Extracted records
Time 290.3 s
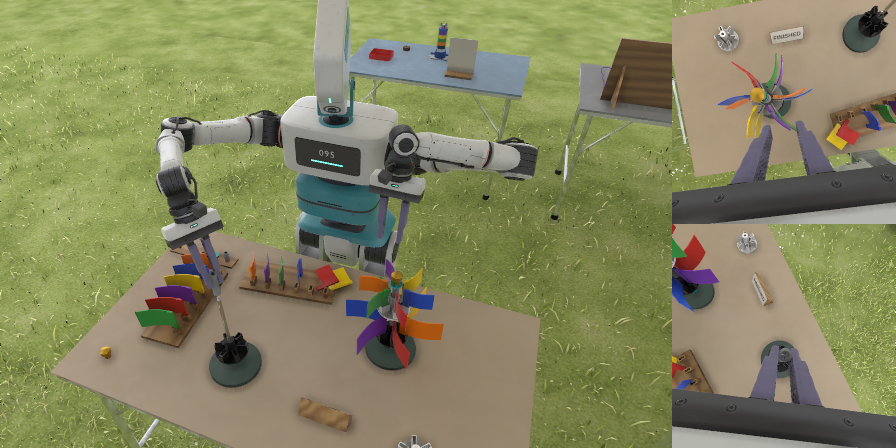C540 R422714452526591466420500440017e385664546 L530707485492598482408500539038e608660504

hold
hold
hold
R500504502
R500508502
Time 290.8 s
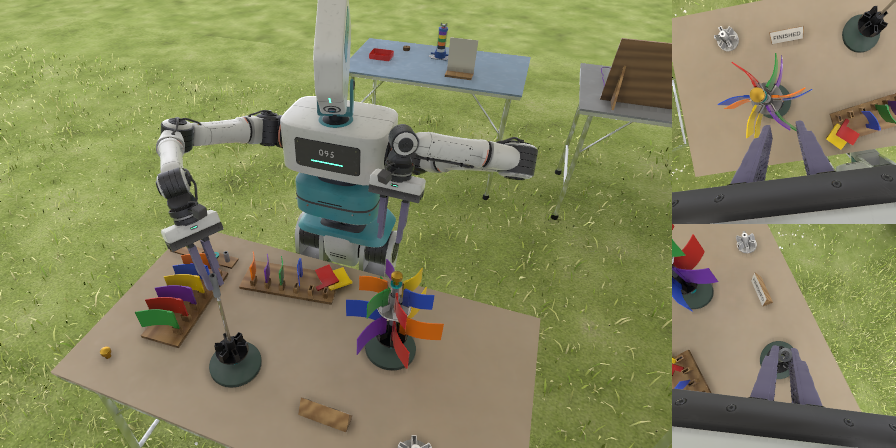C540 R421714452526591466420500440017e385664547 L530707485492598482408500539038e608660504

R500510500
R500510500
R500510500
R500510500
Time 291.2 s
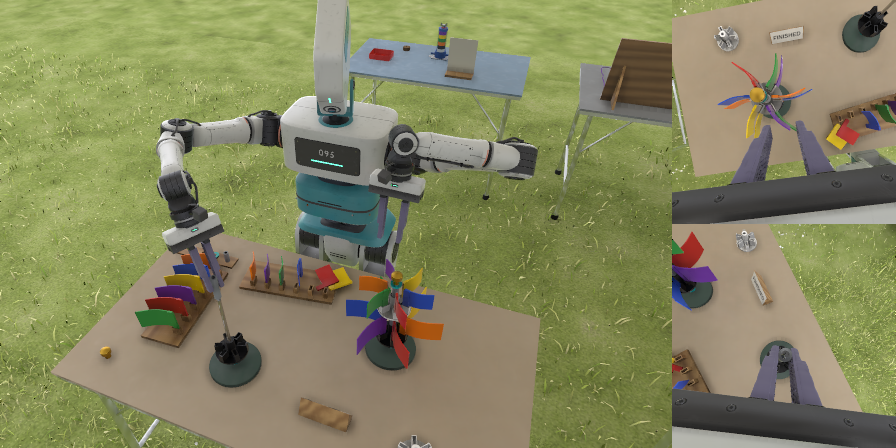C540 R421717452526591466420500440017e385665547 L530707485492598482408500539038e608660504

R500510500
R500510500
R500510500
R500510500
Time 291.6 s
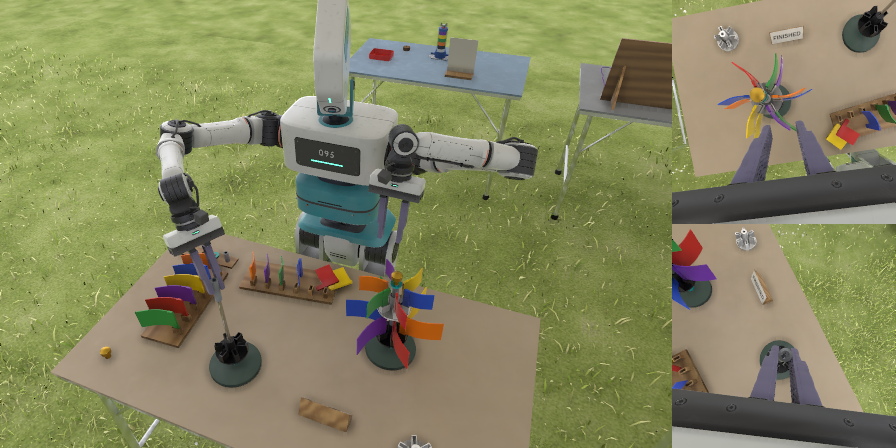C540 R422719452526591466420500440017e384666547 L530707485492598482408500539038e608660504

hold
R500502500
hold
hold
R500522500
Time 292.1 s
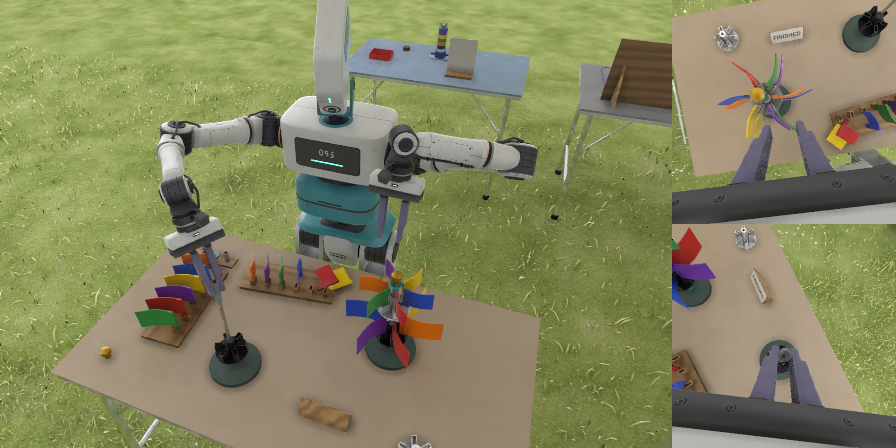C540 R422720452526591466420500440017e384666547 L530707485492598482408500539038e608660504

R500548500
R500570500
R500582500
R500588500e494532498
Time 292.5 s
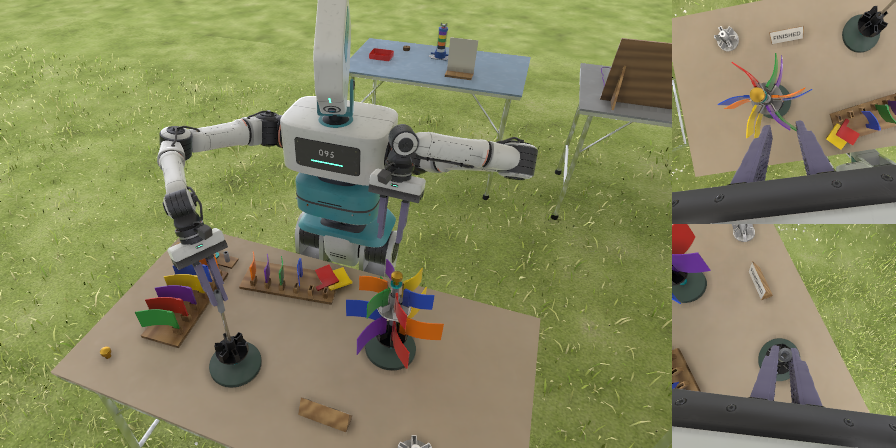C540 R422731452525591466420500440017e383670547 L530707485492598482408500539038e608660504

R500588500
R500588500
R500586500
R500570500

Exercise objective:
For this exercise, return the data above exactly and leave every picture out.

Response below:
Time 290.3 s
C540 R422714452526591466420500440017e385664546 L530707485492598482408500539038e608660504

hold
hold
hold
R500504502
R500508502
Time 290.8 s
C540 R421714452526591466420500440017e385664547 L530707485492598482408500539038e608660504

R500510500
R500510500
R500510500
R500510500
Time 291.2 s
C540 R421717452526591466420500440017e385665547 L530707485492598482408500539038e608660504

R500510500
R500510500
R500510500
R500510500
Time 291.6 s
C540 R422719452526591466420500440017e384666547 L530707485492598482408500539038e608660504

hold
R500502500
hold
hold
R500522500
Time 292.1 s
C540 R422720452526591466420500440017e384666547 L530707485492598482408500539038e608660504

R500548500
R500570500
R500582500
R500588500e494532498
Time 292.5 s
C540 R422731452525591466420500440017e383670547 L530707485492598482408500539038e608660504

R500588500
R500588500
R500586500
R500570500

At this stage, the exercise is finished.